阿杼挣扎着一脸大义凛然,却又掉着眼泪的道:“嫔妾,嫔妾不过是才没了一个皇儿而已。”
“嫔妾......”
“嫔妾不过是小月子没坐好,不过是位卑身贱,福薄缘浅......若是宫里这么的多人都伺候不好太后娘娘,嫔妾怎能卧榻修养?”
“想来太后娘娘也是因着心中不忍,又实在有愧,这才郁结于心,这般久病多日还无法痊愈......”
“娘娘放心,嫔妾最是忠心耿耿,待娘娘更是满心敬诚。”
“只要皇后娘娘您有所吩咐,嫔妾就算是爬也得爬到寿康宫,去给太后娘娘侍疾,嫔妾说到做到!”

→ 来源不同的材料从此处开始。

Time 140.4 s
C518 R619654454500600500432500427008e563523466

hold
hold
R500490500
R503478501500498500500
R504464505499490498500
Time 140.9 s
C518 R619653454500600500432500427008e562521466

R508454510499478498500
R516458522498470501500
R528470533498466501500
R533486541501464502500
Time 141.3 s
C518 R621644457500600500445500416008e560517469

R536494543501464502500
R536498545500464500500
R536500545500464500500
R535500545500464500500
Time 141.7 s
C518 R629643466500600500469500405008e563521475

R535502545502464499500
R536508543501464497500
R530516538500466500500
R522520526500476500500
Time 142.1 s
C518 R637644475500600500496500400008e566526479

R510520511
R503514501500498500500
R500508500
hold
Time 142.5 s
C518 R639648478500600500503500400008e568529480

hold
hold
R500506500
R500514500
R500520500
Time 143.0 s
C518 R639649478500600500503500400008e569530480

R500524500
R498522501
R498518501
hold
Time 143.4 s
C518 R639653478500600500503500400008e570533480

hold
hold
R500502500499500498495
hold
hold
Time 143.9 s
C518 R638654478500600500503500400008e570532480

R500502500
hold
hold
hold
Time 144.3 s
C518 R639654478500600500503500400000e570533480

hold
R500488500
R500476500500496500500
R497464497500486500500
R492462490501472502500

没错,只要王皇后敢点头,阿杼是真打算一边哭,一边爬到寿康宫去的。
别跟她提什么撵轿。
她是去侍疾的,又不是去享福的,坐着撵轿去那像话吗?一点都不心诚!
阿杼不要脸,她是掖庭宫女出身,还是罪奴,又有着蛊惑圣心狐媚子的名声......名头已经烂到底了,再烂还能烂到哪去?
但王皇后不行,舒太后不行,皇家脸面更不行!
“皇后娘娘,可是太后娘娘现在急着要人侍疾?”
阿杼开始往地上趴了,青榴连忙扶着阿杼,阿杼还挣扎着看向王皇后。
“皇后娘娘......与太后娘娘属相十分相合的人,可是嫔妾?”
看着阿杼一副现在就要趴在地上爬去寿康宫侍疾,万般“忠心耿耿”模样,王皇后一直挺直的肩膀都塌了些。
她长叹了一口气,那是什么打算都在阿杼这死不要脸,还想拉着所有人一起下水的疯狂中,放弃了。
圣上啊圣上,您到底喜欢这个寡廉鲜耻,满口胡言,疯疯癫癫的姜氏哪里?
她除了一张脸,还有什么好的?
马上就是大选之年......王皇后闭了闭眼,对着阿杼挥了挥手。
“姜嫔,你既然身子不好,就回宫静养吧,给太后娘娘侍疾的事,宫里这么多的妃嫔,总能选出几个得用的。”
“谢皇后娘娘体恤。”
阿杼又开始哭了,她拿帕子捂着自己的眼睛,哽咽道:“娘娘宽厚慈悲,简直就像是殿内的泥菩萨似的,嫔妾实在不知道该如何谢您才好。”